This discussion has been locked.
You can no longer post new replies to this discussion. If you have a question you can start a new discussion

How to calculate GFLOPS / GOPS ?

Hi. 

I'm an SoC design engineer and want to provide my customers with Mali-G51's ML nominal performance in terms of GFLOPS or GOPS or GMACS.

My GPU is Mali-G51MP4 at 800MHz and followings are information I get from articles.

 - G51MP4 = 6 execution engines.

 - Each execution engine = 4 SIMD Lanes.

 - Each Lane = 4 MACs per cycle (not sure which data type is assumed.. fp32 or fp16 or int8 ???)

Then, my calculation of the nominal(ideal) ML processing capability is,  

 (6 engine/MP4) x (4 lane/engine) x (4 MACs/lane) x 800MHz = 76.8 GMACs/second = 153.6 GFLOPs/second. 

Is it correct?

If the data type is fp32 above, then can I expect double the numbers above in case of fp16 ?

How about the case of int8 data type and GOPs calculation? 

  •  - Each Lane = 4 MACs per cycle (not sure which data type is assumed.. fp32 or fp16 or int8 ???)

    You get 4 FP32 MACs per execution engine.

     (6 engine/MP4) x (4 lane/engine) x (4 MACs/lane) x 800MHz = 76.8 GMACs/second = 153.6 GFLOPs/second. 

    There are some additional simple maths units which can run in parallel to the MAC hardware (adders, etc), but in terms of MAC performance which is probably what you care about for ML then that looks correct to me.

    If the data type is fp32 above, then can I expect double the numbers above in case of fp16

    Yes.

    How about the case of int8 data type and GOPs calculation?

    Should be double again.

    Cheers, 
    Pete

  • Thank you Peter.

    I have one thing to clear about your answer to int8.

    The article about the new G52 product(below) says that proper(=fast) 8bit operations are begun to start from Mali-G52 in mid-range GPU line-up.

    It sounds like Mali-G51 does'nt architected to perform well with int8 operation as expected(4x times faster than 32bit data operation), and actually that was as I've seen during my ML benchmark evaluation. Int8 infererencing on G51 was not faster than fp16, even than fp32.

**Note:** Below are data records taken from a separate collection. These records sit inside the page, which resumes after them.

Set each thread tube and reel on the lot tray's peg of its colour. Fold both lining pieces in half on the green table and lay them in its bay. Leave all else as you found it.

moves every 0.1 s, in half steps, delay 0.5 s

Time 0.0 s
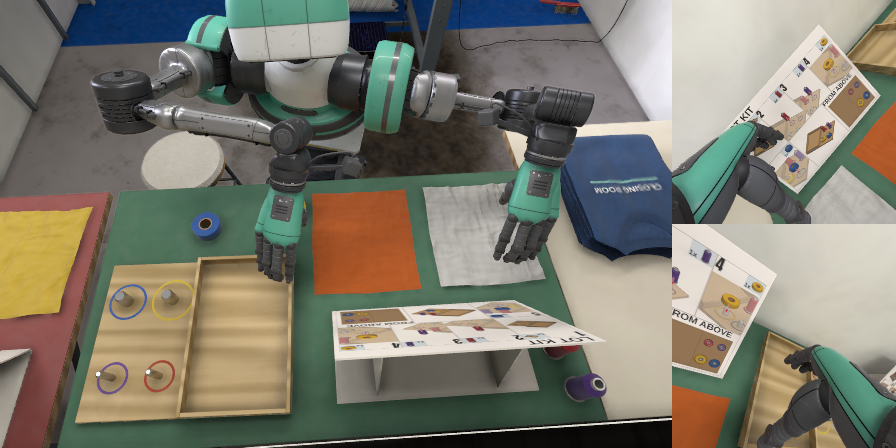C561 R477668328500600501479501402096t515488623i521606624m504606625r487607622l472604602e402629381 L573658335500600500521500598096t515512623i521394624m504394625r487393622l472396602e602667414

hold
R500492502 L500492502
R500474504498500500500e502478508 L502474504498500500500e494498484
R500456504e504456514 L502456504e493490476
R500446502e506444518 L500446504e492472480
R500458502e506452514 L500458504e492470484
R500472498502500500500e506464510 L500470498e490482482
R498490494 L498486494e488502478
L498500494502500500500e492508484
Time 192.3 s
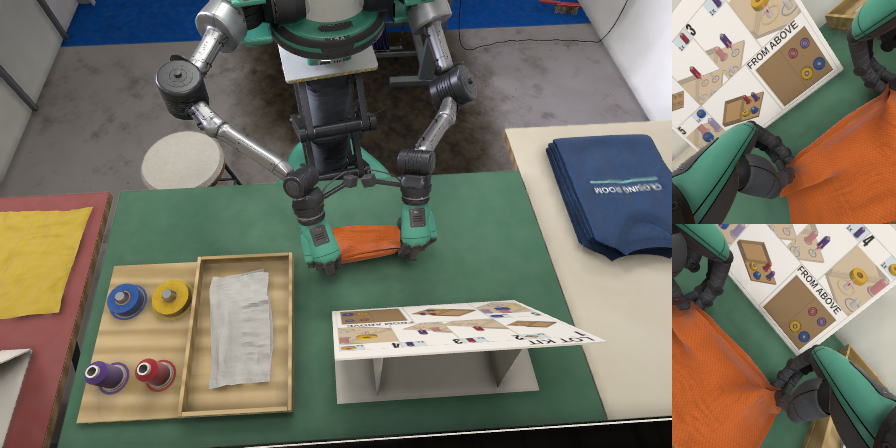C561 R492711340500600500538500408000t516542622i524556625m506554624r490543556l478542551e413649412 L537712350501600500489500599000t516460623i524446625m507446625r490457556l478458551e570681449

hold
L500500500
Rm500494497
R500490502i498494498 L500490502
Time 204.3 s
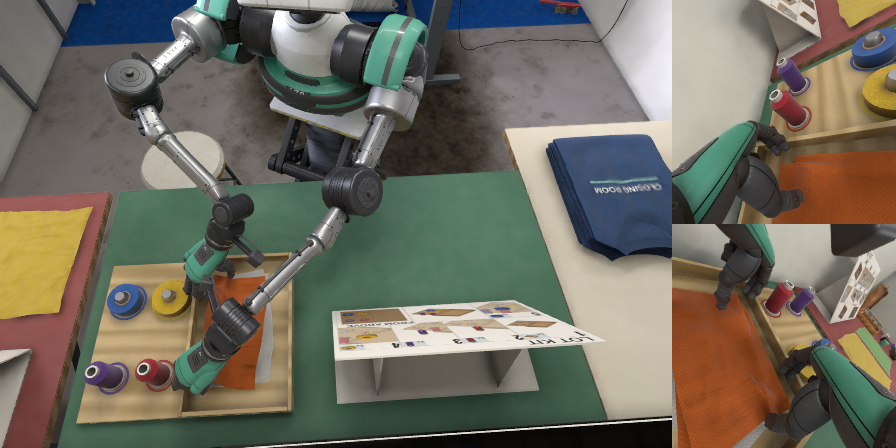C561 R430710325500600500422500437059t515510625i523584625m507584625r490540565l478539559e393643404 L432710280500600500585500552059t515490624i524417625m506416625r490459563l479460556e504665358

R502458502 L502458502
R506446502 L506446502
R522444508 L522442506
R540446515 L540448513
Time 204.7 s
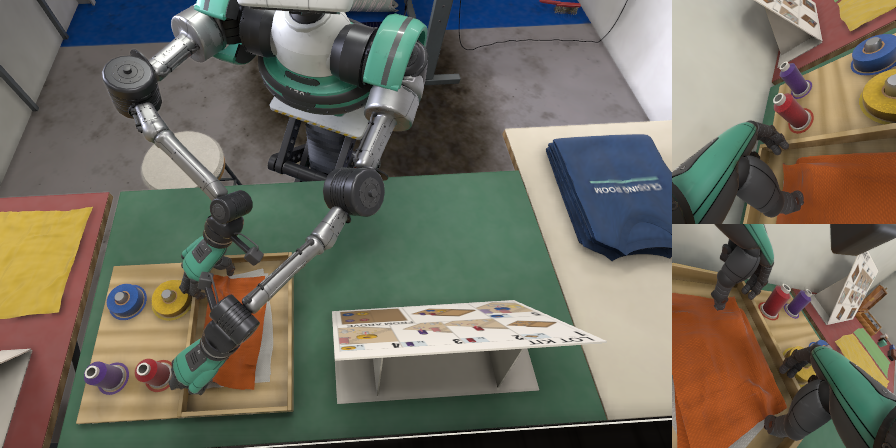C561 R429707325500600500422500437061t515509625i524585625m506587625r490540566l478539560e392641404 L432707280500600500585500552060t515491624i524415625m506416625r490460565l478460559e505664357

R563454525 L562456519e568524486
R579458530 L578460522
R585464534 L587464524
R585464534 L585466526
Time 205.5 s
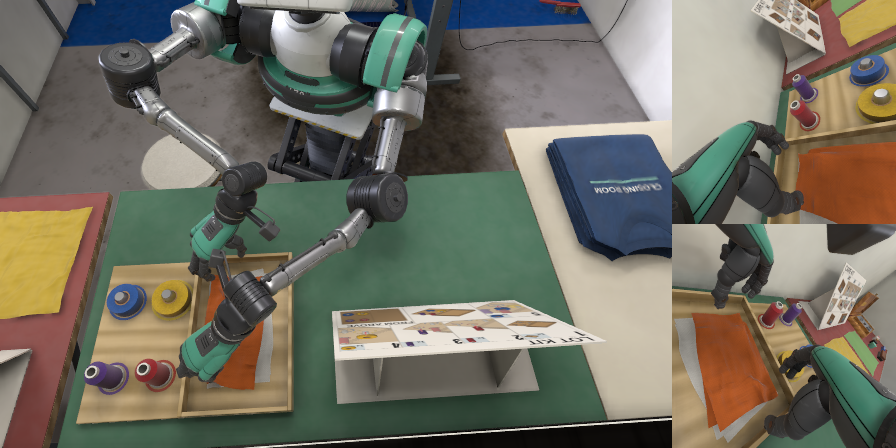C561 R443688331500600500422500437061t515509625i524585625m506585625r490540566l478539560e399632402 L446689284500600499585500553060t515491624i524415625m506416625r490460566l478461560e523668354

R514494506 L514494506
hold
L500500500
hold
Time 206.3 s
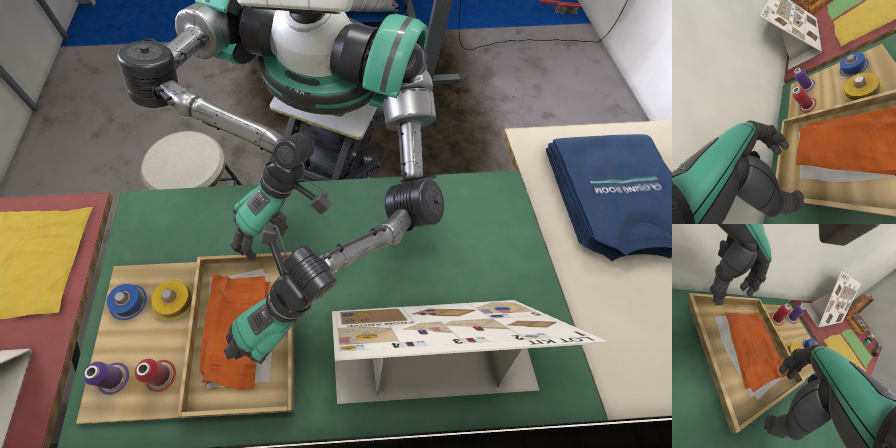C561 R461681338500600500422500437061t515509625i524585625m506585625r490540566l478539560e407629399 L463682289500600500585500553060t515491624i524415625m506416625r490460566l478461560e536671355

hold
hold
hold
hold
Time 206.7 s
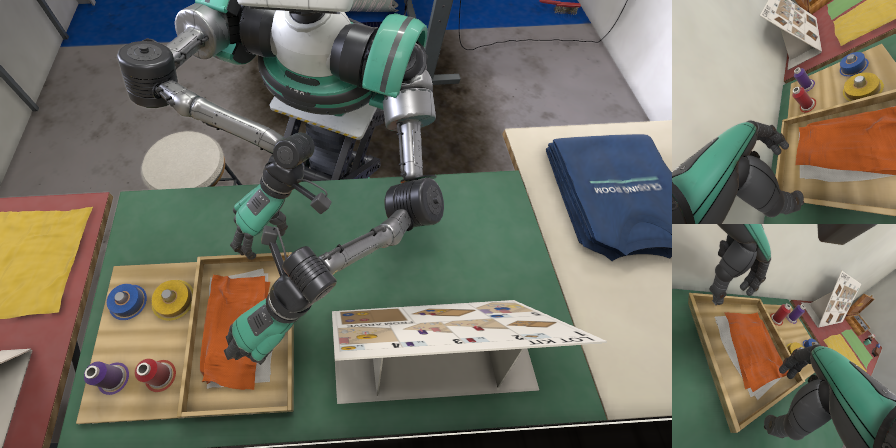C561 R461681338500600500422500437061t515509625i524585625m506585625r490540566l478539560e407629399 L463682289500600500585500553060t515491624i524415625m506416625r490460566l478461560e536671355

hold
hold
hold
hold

    For int8 inferencing there is overhead of quantization and dequantization. But with 4x faster arithmatic operations INT8 should lead to at leat a little faster execution than fp32.

    Could you confirm that 2D Convolution in int8(int8 dot product is a major type of operation) can be 4x faster than fp32 in Mali-G51?

    " Arm says that this is where most of the gains in performance and density come from as the doubling of the ALU lanes only increases the core area by ~1.22x. The 3.6x increase in machine learning workloads is attributed to the fact that the new ALUs can now handle 8-bit dot product operations." (https://www.anandtech.com/show/12501/arm-launches-new-mali-g52-g31-gpus-new-display-and-video-ip)

  • It sounds like Mali-G51 does'nt architected to perform well with int8 operation as expected(4x times faster than 32bit data operation), and actually that was as I've seen during my ML benchmark evaluation. Int8 infererencing on G51 was not faster than fp16, even than fp32.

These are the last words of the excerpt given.